You wrote in your afterward to this book.
If the new sons, and we'll talk a bit more about this metaphor to Octavia Butler a little bit later,
but you wrote, we've been here a long time.
We've been shining a long time.
So it's not that people haven't been writing or telling these stories.
Where did everyone come from, I guess, or what has changed?
Oh, a few things changed.
There are a couple of organizations that got involved in promoting the process.
of people of color in the speculative genres.
I helped to found one back in 1999, the Carl Brandon Society.
We got together and decided, you know, we need to support this,
and we need to expand it, and that's what we did.
There is an organization called Connor Bust,
and Connor Bust raised money and then gave scholarships
to people who wanted to attend convention
I should say that in the world of speculative fiction, the gathering together virtually now or physically of people of like mind was always really important.
And it was something that was out of reach financially for many people of color because of class and economic issues.
And it was also out of reach in certain ways because sometimes you would go to this space and it would be.
feel really unwelcoming.
Really unwelcoming.
So there are a bunch of people who decided to change that.
I should also mention race fail,
which was an online controversy that sort of surfaced all these issues.
People saying that, you don't need to put people of color in science fiction stories.
You don't need to hear from them because they have nothing to say.
They don't care about it.
Well, I think that's a great pivot to the question I was going to ask next, which is, what do we lose when we don't have the voices of people of color being published in books of science fiction?
What perspectives get left out? What ideas don't come to the surface?
We don't know. And that's the point. We don't know what we're missing. If the field is just blindingly white, well, then we are blinded by what's coming in.
to our senses. We are overwhelmed. We're dazzled and we don't know what we're missing.

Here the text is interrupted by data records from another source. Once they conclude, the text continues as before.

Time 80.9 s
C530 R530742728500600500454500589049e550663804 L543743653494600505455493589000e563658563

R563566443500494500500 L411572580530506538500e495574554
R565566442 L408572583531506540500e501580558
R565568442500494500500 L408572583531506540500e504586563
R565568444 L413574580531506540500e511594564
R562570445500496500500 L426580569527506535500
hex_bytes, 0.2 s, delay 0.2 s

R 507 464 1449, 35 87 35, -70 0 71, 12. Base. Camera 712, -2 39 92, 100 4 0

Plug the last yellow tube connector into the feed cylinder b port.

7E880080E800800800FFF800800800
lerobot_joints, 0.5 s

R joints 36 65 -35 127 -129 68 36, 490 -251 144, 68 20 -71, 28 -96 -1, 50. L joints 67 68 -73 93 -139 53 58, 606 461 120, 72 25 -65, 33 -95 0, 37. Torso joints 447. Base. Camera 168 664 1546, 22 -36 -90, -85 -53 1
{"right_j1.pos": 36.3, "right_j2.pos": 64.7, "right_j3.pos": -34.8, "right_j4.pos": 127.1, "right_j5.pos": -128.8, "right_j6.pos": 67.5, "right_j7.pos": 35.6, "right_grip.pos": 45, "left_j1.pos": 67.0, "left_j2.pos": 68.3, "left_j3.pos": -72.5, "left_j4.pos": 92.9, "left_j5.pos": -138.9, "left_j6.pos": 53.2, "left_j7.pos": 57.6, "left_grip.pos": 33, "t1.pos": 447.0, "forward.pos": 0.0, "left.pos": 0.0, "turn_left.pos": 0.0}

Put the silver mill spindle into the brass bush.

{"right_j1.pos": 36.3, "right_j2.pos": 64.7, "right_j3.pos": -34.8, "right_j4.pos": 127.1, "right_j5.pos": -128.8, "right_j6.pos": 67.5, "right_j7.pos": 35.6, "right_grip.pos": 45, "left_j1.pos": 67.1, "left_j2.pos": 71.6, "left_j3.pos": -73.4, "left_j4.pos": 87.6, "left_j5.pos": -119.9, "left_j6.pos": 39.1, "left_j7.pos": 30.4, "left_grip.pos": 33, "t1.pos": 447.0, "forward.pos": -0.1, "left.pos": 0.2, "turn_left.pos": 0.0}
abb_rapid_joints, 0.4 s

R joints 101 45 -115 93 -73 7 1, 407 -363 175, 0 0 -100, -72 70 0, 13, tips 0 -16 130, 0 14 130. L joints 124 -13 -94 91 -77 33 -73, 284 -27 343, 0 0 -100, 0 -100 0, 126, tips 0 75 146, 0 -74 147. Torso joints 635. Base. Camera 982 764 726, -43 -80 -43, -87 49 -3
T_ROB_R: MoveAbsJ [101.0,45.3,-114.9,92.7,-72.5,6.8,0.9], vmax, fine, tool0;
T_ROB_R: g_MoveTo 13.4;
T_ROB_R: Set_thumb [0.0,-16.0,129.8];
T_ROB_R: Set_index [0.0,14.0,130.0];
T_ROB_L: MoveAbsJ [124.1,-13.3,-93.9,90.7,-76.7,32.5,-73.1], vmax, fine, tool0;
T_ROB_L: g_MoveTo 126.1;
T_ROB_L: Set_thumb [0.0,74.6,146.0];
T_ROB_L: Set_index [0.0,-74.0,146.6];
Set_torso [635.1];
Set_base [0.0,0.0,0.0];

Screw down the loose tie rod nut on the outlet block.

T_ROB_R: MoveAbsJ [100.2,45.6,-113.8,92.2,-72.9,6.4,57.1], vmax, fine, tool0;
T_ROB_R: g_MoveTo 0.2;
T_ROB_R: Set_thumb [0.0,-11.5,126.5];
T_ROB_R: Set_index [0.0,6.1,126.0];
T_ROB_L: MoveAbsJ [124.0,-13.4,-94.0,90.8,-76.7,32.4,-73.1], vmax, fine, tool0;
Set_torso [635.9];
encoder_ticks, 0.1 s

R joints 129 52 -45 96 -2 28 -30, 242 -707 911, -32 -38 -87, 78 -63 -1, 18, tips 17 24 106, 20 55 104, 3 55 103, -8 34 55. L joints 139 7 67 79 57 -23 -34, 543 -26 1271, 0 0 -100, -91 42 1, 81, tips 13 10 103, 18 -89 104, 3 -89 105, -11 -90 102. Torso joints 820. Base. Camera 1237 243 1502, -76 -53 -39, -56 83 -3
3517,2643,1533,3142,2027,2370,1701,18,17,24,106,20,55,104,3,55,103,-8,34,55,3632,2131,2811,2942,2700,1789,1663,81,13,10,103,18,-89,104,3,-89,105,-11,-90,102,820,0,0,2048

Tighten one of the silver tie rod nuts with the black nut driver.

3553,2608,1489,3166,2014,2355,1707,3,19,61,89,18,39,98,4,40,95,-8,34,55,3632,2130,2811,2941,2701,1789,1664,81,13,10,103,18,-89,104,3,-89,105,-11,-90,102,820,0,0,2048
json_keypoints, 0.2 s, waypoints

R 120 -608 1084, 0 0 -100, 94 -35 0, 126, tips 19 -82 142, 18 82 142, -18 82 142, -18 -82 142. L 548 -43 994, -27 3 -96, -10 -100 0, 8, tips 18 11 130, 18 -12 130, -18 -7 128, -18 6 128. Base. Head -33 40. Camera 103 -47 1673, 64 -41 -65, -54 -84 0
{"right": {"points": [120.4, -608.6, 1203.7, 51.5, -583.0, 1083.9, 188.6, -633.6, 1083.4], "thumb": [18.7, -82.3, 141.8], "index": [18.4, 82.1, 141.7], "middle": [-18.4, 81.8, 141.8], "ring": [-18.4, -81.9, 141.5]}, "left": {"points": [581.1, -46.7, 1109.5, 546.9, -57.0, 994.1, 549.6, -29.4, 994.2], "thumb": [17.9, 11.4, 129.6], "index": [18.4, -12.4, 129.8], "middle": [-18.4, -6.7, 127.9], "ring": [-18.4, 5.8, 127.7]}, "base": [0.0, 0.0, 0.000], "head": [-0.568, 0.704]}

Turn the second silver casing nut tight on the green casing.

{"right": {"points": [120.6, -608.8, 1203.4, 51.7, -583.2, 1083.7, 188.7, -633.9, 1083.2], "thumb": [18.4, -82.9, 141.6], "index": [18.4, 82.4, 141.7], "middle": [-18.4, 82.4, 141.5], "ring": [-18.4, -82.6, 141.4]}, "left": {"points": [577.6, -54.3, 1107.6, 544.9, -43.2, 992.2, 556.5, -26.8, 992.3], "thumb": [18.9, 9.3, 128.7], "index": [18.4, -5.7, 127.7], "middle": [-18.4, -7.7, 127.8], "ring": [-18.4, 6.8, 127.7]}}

Aisha, I introduced you as sort of the scholarly presence in the room because you publish journal
articles about what you see in science fiction. And you have already, we've talked about this
already, but the ways in which, for example, inhabiting a body gets read differently when the writer
is a person of color. Talk a little bit more about how this plays out. And what else you see in
books like New Sons that we might not see in a Robert Heinlein story. Yeah, absolutely. So, I mean,
I think the nature of embodiment for people of color, like the rise of intersectionality is an
idea looking at these axes of identification has really highlighted how we all walk through
this world so differently. And I think there are a lot of people, as we've talked about in the past,
that have this vision of a future that has, in its advancement, become very,
monochromatic. And so I think the beauty of anthologies like this is, A, reminding us, as
Nisi So rightly pointed out, that these stories and these writers are here, but also really giving
voice to the sensation of being a person of color, imagining a future in which these people of
color, our technologies, our cosmologies, our spiritual beliefs are built into the technological
presence. I think that is what makes so many of these stories so interesting is it really
resists the traditional idea of science fiction, which is very digital technology. And I think
this book makes an excellent case for the fact that there are so many other technologies,
spiritual, social, all of which can really enrich our lives. You noted at one point out,
Like writing is a technology, for example, just the idea of putting words down in a visible form.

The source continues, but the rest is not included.